Armor losses to AT mines cannot be definitely excluded, however, it is interesting to note that no vehicles losses were recorded for the two specialized mine clearing units that participated in the battle (22nd Dragoons and 1st Lothians). Furthermore, the total personnel losses in the two were 2 KIA and 10 WIA, or 0.79 percent (0.26 percent per day) of the 1,513 man strength of the units. Engineer troops totaled 4,457, losses were 6 KIA and 48 WIA, or 1.21 percent (0.40 percent per day).

And now to dig further into the British (or in this case, Commonwealth) casualties. The heaviest hit - in terms of whole percentages - was 2 Canadian Infantry Division. On 18 July 2 Canadian Division had a succesful day, partly clearing Louvigny, west of the Orne, and successfully bridging the Orne at two locations at Caen by 1200 on 19 July. The division suffered moderate losses of 21 KIA, 43 WIA, 3 MIA - mostly in 4 and 5 Brigade. There were an additional 43 KIA and 75 WIA suffered by the Royal Regiment of Canada in the two-day battle for Louvigny, which was not cleared until late in the morning of 19 July. Operations to cross the Orne at Caen and clear the western edge of Vaucelles cost the division an additional 39 KIA, 136 WIA, and 3 MIA on 19 July. In the first two days of the battle the inexperienced division, with minimal armor support, had achieved most of it's objectives for a loss of 363 casualties. Based on a divisional strength of roughly 17,000, that equates to about one percent per day, an unremarkable rate of attrition for a division. Even the hardest hit battalion, the Royal Regiment of Canada at Louvigny, only suffered a loss of 7.05 percent per day, less than the 9.50 percent per day norm found for battalions in World War II.

However, the picture changed on the last two days of the battle. On 20 July the reserve 6 Infantry Brigade was brought up to continue the attack south towards the tiny village of Verrieres, perched on a 88 meter height just west of the Falaise Road. The advance of 6 Brigade was up an open, gentle rise and was exposed to observation and flanking fire from Hill 112, west of the Orne, and to the German positions in Verrieres itself. To make matters worse, shortly after the attack kicked off in the afternoon, a torrential rain began.
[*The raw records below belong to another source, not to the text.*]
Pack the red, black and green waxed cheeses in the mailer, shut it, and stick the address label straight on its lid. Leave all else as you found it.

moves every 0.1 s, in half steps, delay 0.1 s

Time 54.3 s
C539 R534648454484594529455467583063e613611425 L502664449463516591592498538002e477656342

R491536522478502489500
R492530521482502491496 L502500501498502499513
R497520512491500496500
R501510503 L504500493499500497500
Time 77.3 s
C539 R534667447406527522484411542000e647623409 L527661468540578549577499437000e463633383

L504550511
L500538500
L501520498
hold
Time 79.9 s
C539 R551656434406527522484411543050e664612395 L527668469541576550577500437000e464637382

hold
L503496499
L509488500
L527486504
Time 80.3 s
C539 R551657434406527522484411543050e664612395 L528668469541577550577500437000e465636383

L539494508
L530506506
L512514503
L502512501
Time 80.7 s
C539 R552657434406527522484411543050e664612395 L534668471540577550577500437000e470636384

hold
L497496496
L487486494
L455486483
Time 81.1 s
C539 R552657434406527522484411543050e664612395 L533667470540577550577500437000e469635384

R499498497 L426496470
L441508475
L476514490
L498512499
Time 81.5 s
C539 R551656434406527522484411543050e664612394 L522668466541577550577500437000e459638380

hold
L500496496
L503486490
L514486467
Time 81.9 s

The fields were quickly reduced to quagmires, limiting vehicular movement to the hard-surfaced roads. As a result, when the Germans counterattacked from Verrieres with an estimated four tanks (which may have been Panthers since they retained some mobility off road) the leading battalion (South Saskatchewan Regiment) was unable to get AT or tank support forward and was quickly overwhelmed. The brigade reserve, the Essex Scottish was overrun in turn when it tried to recover the position. Significantly perhaps, it was only at this time that 2 Canadian Armoured Brigade was placed under command of 2 Canadian Division. The losses on 20 July were 98 KIA, 294 WIA, 50 MIA, exceeding the combined casualties of the previous two days. On the morning of 21 July, with the heavy rain still falling, the Germans continued their armored attack, inflicting heavy casualties again on the Essex Scottish and on the Camerons of Canada and the 27 Armoured Regiment at St. Andre. In the evening the division counterattacked, supported by 6 and 27 Armoured Regiments of 2 Canadian Armoured Brigade. Losses for the day were 78 KIA, 260 WIA, and 143 MIA, another very intense day of combat. These two days did tremendous damage to the infantry of the division. The Essex Scottish had only lost 11 men on 18 and 19 July. But, on 20 and 21 July, 318 men were lost or 19.09 percent per day. The South Saskatchewans, which had only lost one man earlier, lost 201 on 20 and 21 July or 12.06 percent per day. Overall, the division lost an average of 2.71 percent per day on 20 and 21 July, over two-and-one-half times the rate of 18 and 19 July.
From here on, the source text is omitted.